Why You’ll Love This Recipe
- Packed with fresh Florida shrimp and Southern flavor
- Creamy filling with a subtle kick and lemony brightness
- Flaky crust holds everything together beautifully
- Easy to prep ahead for gatherings and special meals
- Great for brunch, potlucks, or dinner with crisp salad and wine
Ingredients
(Here’s a tip: Check out the full list of ingredients and measurements in the recipe card below.)

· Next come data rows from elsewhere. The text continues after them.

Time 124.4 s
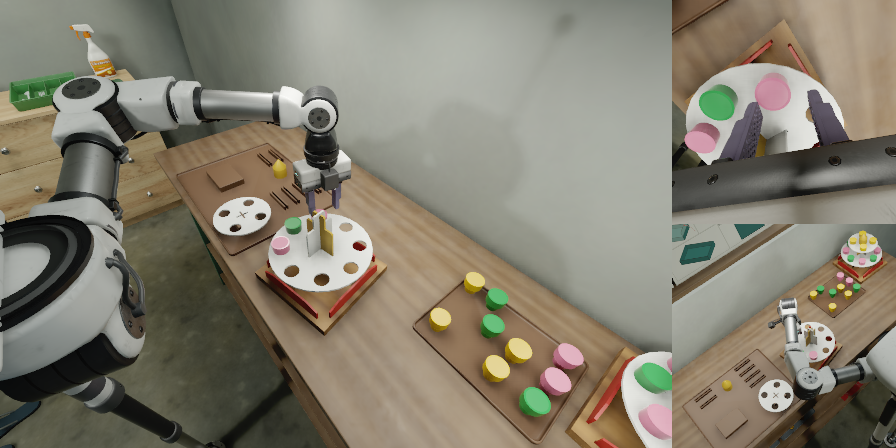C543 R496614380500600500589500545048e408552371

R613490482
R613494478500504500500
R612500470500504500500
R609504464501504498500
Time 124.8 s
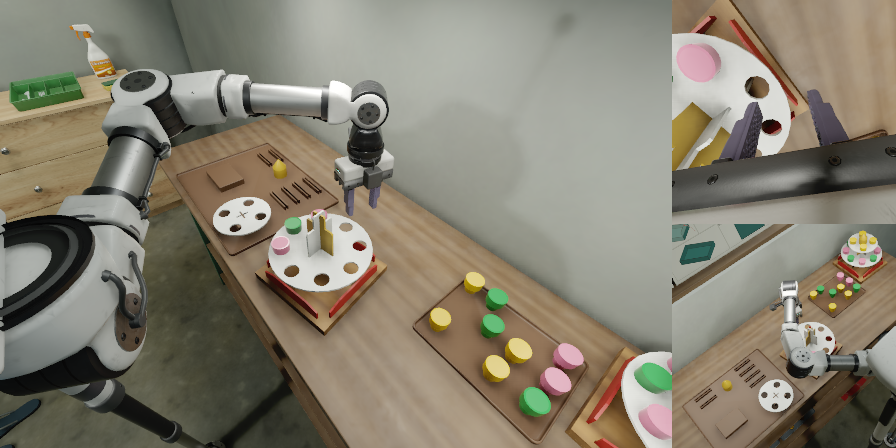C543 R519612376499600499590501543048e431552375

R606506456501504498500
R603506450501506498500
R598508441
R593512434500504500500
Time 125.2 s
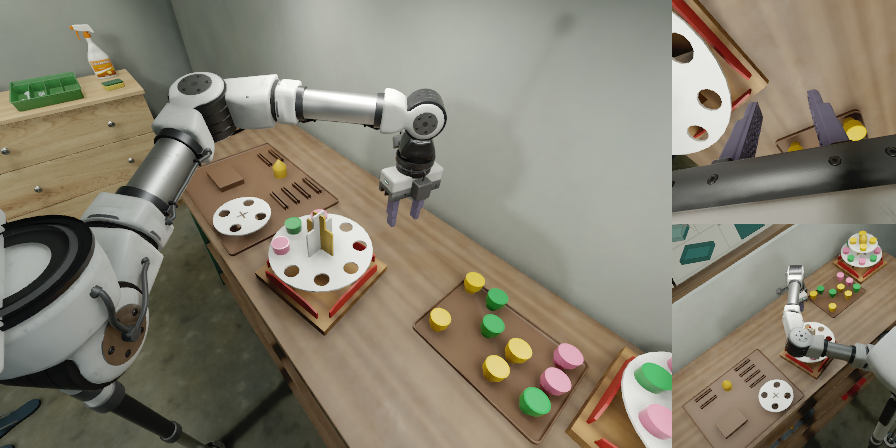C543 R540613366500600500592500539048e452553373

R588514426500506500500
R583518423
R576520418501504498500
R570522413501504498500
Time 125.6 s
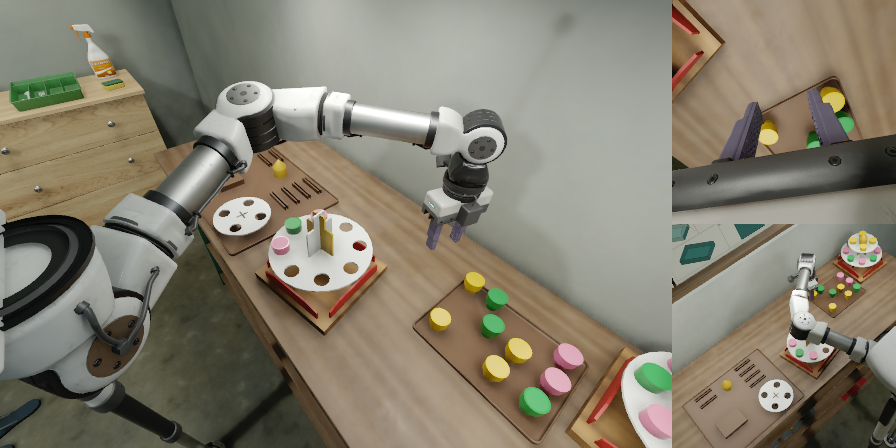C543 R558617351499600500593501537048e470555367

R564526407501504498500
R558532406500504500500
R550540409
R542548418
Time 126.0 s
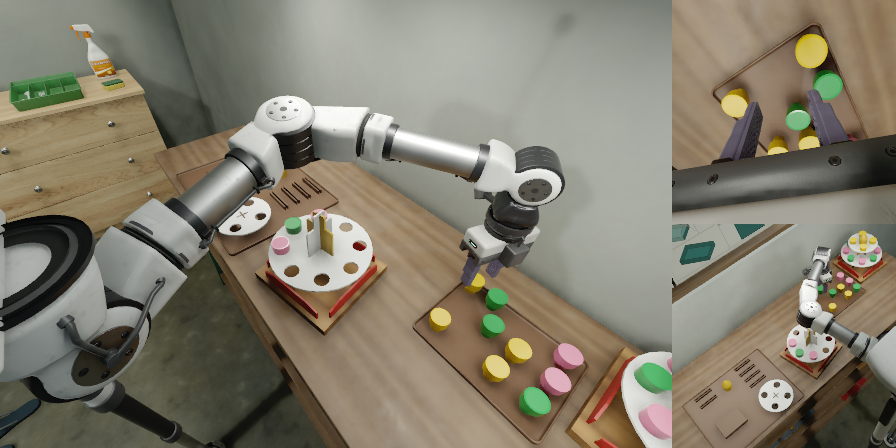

For the Pie Crust (or use pre-made):
- all-purpose flour
- salt
- cold unsalted butter
- ice water
For the Shrimp Filling:
- olive oil
- unsalted butter
- yellow onion
- green bell pepper
- garlic
- celery
- Old Bay seasoning
- smoked paprika
- cayenne pepper (optional)
- raw Florida shrimp, peeled and chopped
- all-purpose flour
- whole milk or half-and-half
- heavy cream
- lemon zest
- lemon juice
- salt and pepper
For the Cheese and Egg Mixture:
- eggs
- mayonnaise (or sour cream)
- shredded cheddar cheese
- shredded mozzarella or Monterey Jack
- fresh parsley
- green onions
Directions
Step 1: Prepare the Pie Crust
If I’m making crust from scratch, I mix flour and salt, cut in the cold butter until crumbly, then stir in ice water until the dough forms. After chilling, I roll it out, fit it into a pie plate, and pre-bake it at 375°F for 10 minutes to avoid a soggy base.

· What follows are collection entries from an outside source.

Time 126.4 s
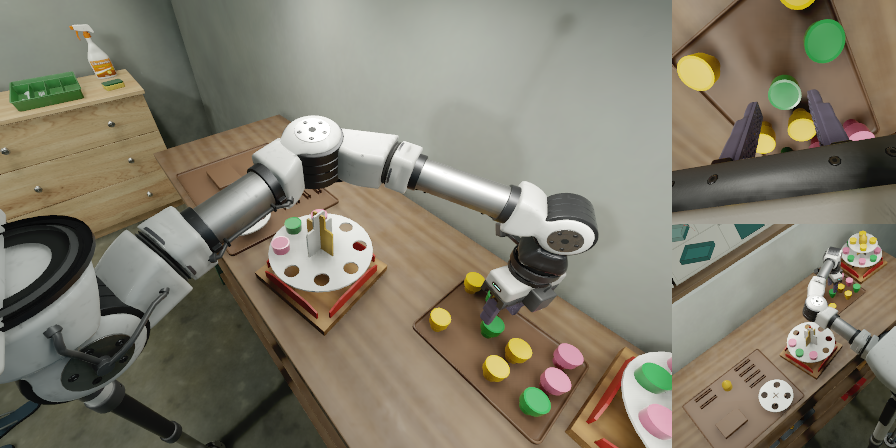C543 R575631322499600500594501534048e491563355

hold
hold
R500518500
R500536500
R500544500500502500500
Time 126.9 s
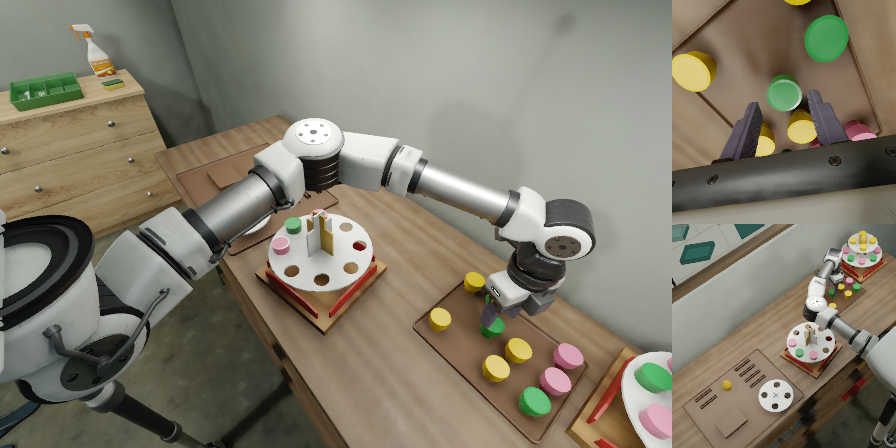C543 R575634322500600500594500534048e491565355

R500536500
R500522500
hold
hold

Step 2: Cook the Shrimp Mixture
In a skillet, I heat olive oil and butter, then sauté onion, celery, and bell pepper until softened. I add garlic and spices, then stir in the shrimp and cook until pink. I sprinkle in flour, stir, and slowly pour in milk and cream. I let it thicken and finish with lemon juice, zest, and seasoning.

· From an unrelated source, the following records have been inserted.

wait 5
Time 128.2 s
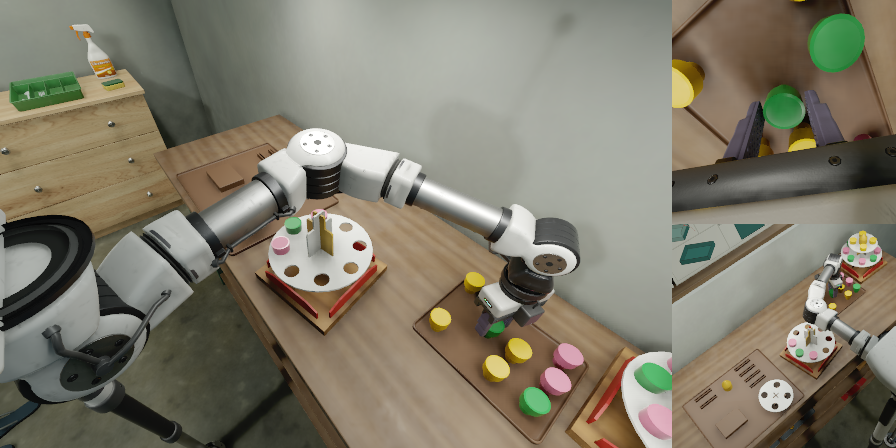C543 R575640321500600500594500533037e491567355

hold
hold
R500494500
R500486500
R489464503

Step 3: Make the Egg-Cheese Base
In a bowl, I whisk eggs and mayo, then stir in cheddar, mozzarella, parsley, and green onions. Once the shrimp mixture has cooled slightly, I fold it into the cheese base.
Step 4: Assemble and Bake
I pour the mixture into the pre-baked crust, smooth the top, and bake at 350°F for 35–45 minutes until golden and set. After cooling slightly, it slices clean and serves beautifully.
Servings and Timing
Yield: 6 to 8 slices
Prep Time: 25 minutes
Cook Time: 45 minutes
Total Time: 1 hour 10 minutes
Variations
- Low-Carb Option: Skip the crust and bake the filling in ramekins.
- Mini Shrimp Pies: Use muffin tins for bite-sized servings.
- Swap the Seafood: Substitute part of the shrimp with crabmeat or crawfish.
- Add Veggies: Mix in fresh spinach or corn for more texture.
- Spicy Creole Twist: Add diced jalapeños and Cajun seasoning.
Storage/Reheating
Refrigerator: I keep leftovers in an airtight container for up to 3 days.
Freezer: I wrap slices in foil and freeze up to 2 months.
Reheating: I warm slices in the oven at 300°F for 15–20 minutes or in the microwave in short intervals until hot. I let cold slices come to room temp before reheating for the best results.
FAQs
Can I use frozen shrimp for this recipe?
Yes, I use frozen shrimp when fresh isn’t available—just make sure to thaw completely and pat dry to avoid extra moisture.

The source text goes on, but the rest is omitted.